Evaluate the experiment result using rouge evaluat

main

def main()

Main function to test the rouge evaluator

yival.evaluators.bertscore_evaluator

BERTScore is a language model evaluation metric based on the BERT language model. It leverages the pre-trained contextual embeddings from BERT and matches words in candidate and reference sentences by cosine similarity. It has been shown to correlate with human judgment on sentence-level and system-level evaluation.

BertScoreEvaluator Objects

class BertScoreEvaluator(BaseEvaluator)

Evaluator calculate bert_score

evaluate

def evaluate(experiment_result: ExperimentResult) -> EvaluatorOutput

Evaluate the experiment result according to bertsocre

main

def main()

Main function to test the bertscore evaluator

yival.evaluators.openai_prompt_based_evaluator

OpenAIPromptBasedEvaluator is an evaluator that uses OpenAI's prompt-based system for evaluations.

The evaluator interfaces with the OpenAI API to present tasks and interpret the model's responses to determine the quality or correctness of a given experiment result.

extract_choice_from_response

def extract_choice_from_response(response: str,
                                 choice_strings: Iterable[str]) -> str

Extracts the choice from the response string.

calculate_choice_score

def calculate_choice_score(
        choice: str,
        choice_scores: Optional[Dict[str, float]] = None) -> Optional[float]

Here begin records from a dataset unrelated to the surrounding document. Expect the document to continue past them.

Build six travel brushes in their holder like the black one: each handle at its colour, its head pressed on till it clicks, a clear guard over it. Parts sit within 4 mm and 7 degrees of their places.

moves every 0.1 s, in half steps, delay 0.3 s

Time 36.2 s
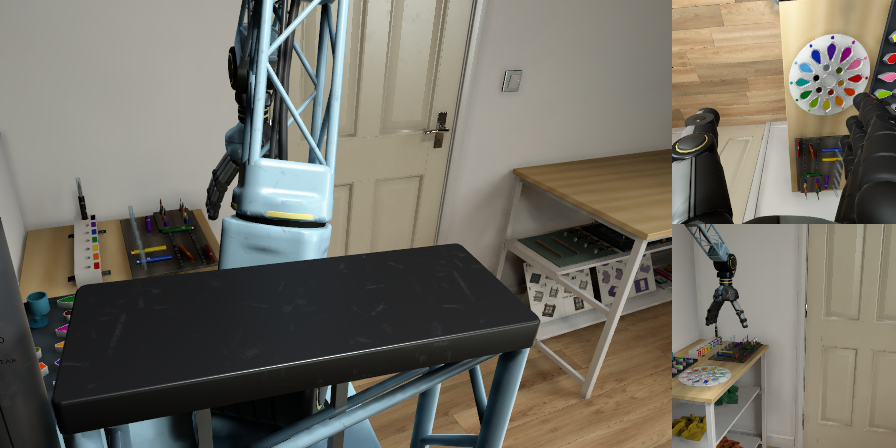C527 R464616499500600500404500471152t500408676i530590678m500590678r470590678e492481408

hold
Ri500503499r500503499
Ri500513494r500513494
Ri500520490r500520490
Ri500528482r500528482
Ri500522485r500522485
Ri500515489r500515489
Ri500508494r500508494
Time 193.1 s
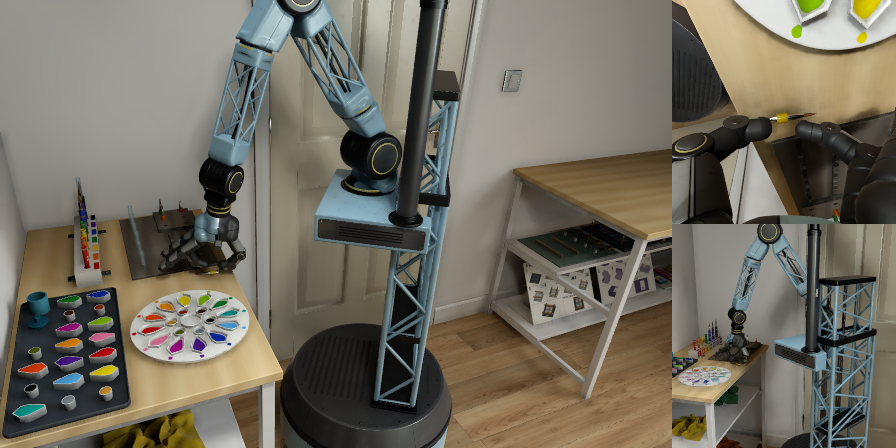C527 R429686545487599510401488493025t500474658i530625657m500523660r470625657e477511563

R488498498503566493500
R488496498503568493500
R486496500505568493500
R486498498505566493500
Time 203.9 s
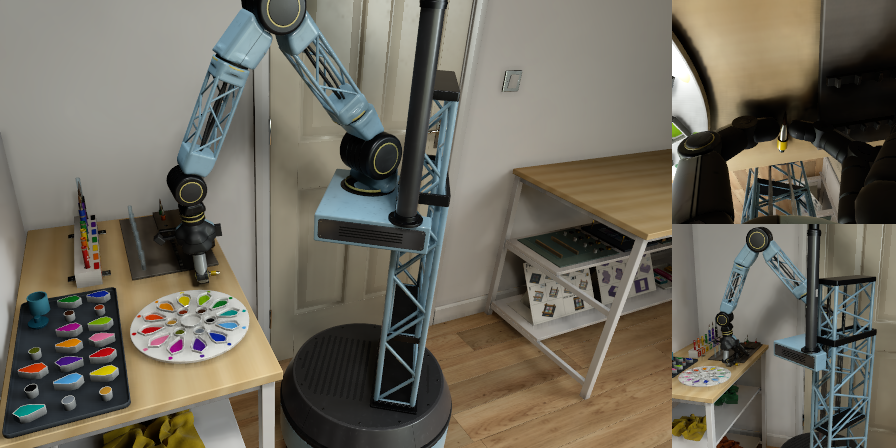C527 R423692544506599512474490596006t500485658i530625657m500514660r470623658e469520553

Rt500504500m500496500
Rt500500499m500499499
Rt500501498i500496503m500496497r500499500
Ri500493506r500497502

Calculates the score for the given choice.

format_template

def format_template(
        template: Union[str, List[Dict[str, str]]],
        content: Dict[str, Any]) -> Union[str, List[Dict[str, str]]]

Formats a string or list template with the provided content.

choices_to_string

def choices_to_string(choice_strings: Iterable[str]) -> str

Converts a list of choices into a formatted string.

OpenAIPromptBasedEvaluator Objects

class OpenAIPromptBasedEvaluator(BaseEvaluator)

Evaluator using OpenAI's prompt-based evaluation.

evaluate

def evaluate(experiment_result: ExperimentResult) -> EvaluatorOutput

Evaluate the experiment result using OpenAI's prompt-based evaluation.

main

def main()

Main function to test the OpenAIPromptBasedEvaluator.